MLR analysis of TH model

The hardness of water is mainly based on the evaluations of calcium and magnesium. Calcium and magnesium, the two most dominant cations play a major role in determining the hardness of the water. It is noteworthy that there are also some other variables in water such as aluminium, iron, manganese, etc.; but, calcium and magnesium are the most effective variables to the hardness of water [13]. Hardness may be due to the persence of calcium and magnesium salt from detergents and soaps used for laundering on the bank of the water body precipitated as calcium carbonate.

The maximum allowable limit of TH for drinking purpose is 500 mg/l, and the most desirable limit is 100 mg/l ( per WHO international standard). For total hardness, the most desirable limit is 80–100 mg/l. Groundwater exceeding the limit of 300 mg/l is considered to be very hard [4]. The estimated \({\text{R}}^{2}\) value and P values of this model are represented in Table 5. Also, the most critical factor in determining the success of the model is, the adjusted R square,in comparision with multiple R or R square. The adjusted R square is 1 for the deep well, the semi-deep wells, the springs and for the aquifers. The P-value is less than 2.2e − 16.
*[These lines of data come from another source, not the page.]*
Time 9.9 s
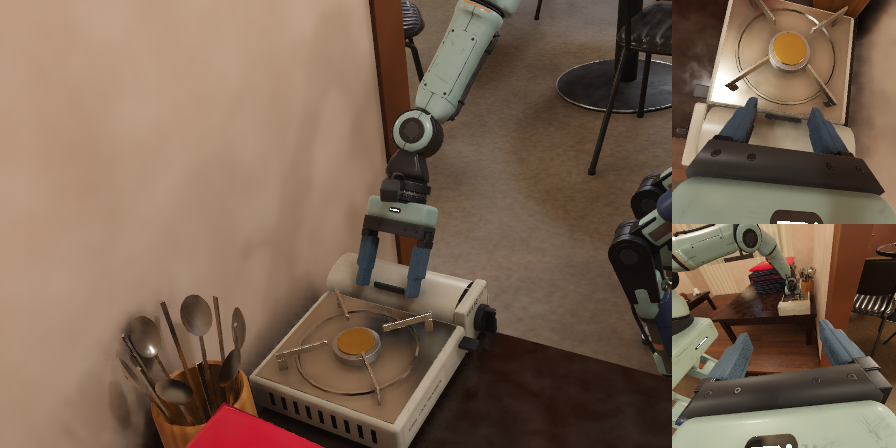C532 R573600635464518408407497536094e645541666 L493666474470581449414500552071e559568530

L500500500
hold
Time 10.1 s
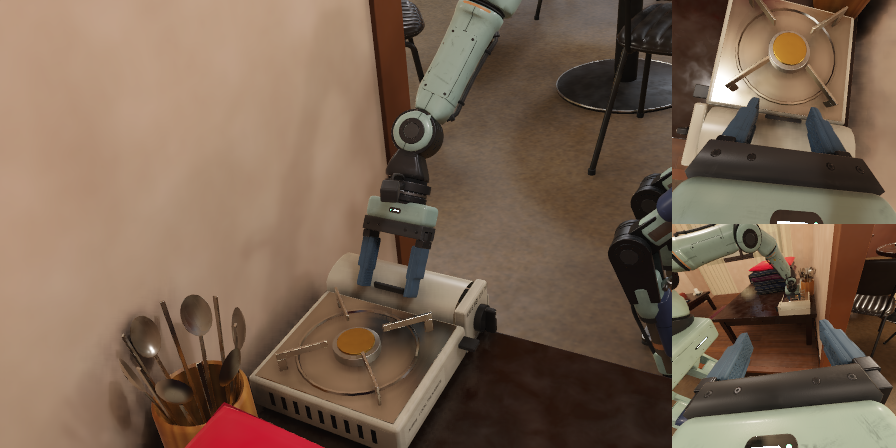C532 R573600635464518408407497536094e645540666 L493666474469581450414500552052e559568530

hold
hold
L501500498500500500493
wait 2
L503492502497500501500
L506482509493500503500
Table 5 Performance multiple linear regressions TH models in groundwater for the study area

According to the results, it can be said that the independent variables in deep wells, semi-deep wells, springs, and aquifer with a coefficient of explanation of 100% are effective on TH. The multiple \({\text{R}}^{2}\) value (100%) indicates that 100% of the variability in TH could be ascribed to the combined effect of \({\mathrm{SO}}_{4}\), pH, \({\text{HCO}}_{3}\), Mg, Ca, Cl, Na, EC.
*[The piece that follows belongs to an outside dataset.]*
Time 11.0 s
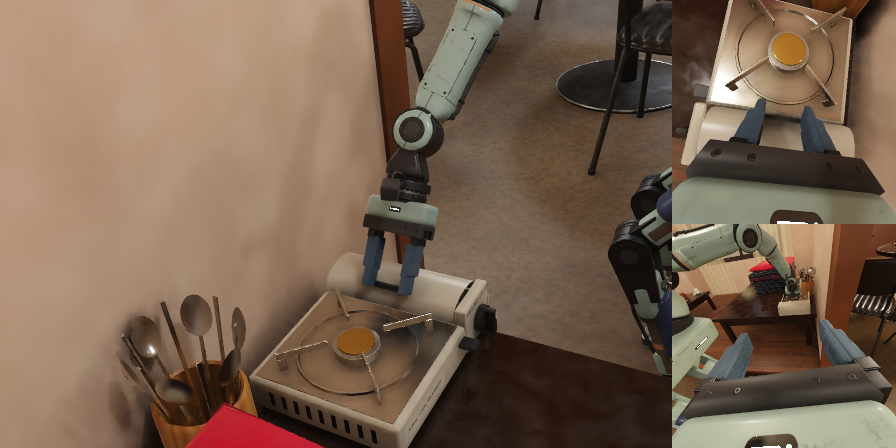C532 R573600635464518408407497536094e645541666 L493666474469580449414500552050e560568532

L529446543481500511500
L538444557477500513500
The results obtained in the present study are Comparison with the previous studies Kadam et al. (2019), Kisi et al. (2019); indicated that ANFIS and ANN models could be used as useful tools to predict TH value the groundwater quality variables [13, 23].
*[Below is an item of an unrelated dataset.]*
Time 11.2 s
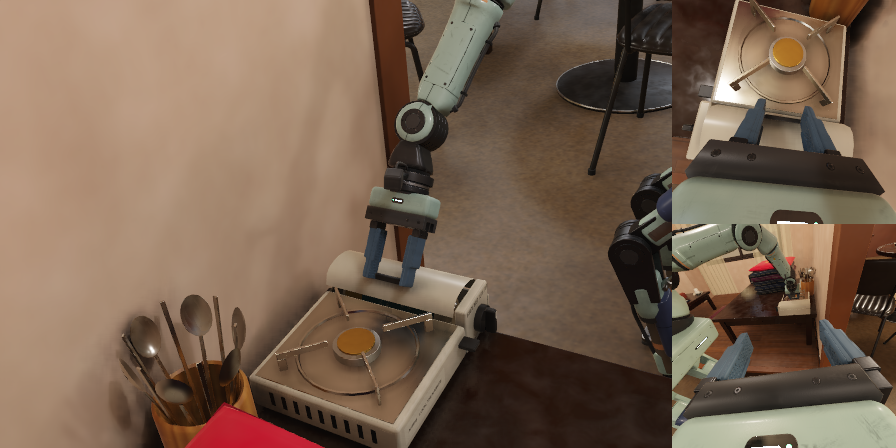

Mekparyup et al. (2013) also indicated that all regression coefficients are significant and Highly positive correlation between the response variable and the predictor variables [26].

Therefore the best performances TH model for the groundwater quality parameters respect to the other estimating methods.

Conclusions

This aim of the study was determination of groundwater quality and the relationship between variability of groundwater quality in Kermanshah province, west of Iran. The results of spatial distribution for each parameter by IDW showed that the north and the east part of the study area had better quality in groundwater resources in comparosion with the south and the west part the study area. The relationship between parameters by MLR showed that TDS and water quality parameters in semi-deep wells and aquifers had a strong positive correlation (r = 0.94, r = 0.98) and there was a strong positive significant correlation between SAR and water quality parameters in deep wells and aquifer (r = 0.98, r = 0.99). Also, TH and water quality parameters in all water sources had a strong positive correlation (r = 1). Consequently, the MLR model could serve as an alternative and cost-effective tool for groundwater quality prediction in the circumstances, where trained expertise and time constraints and the field data are favourable.

The present study has been done in annual scales, it is suggested that in future researches in different time scales including daily and monthly study.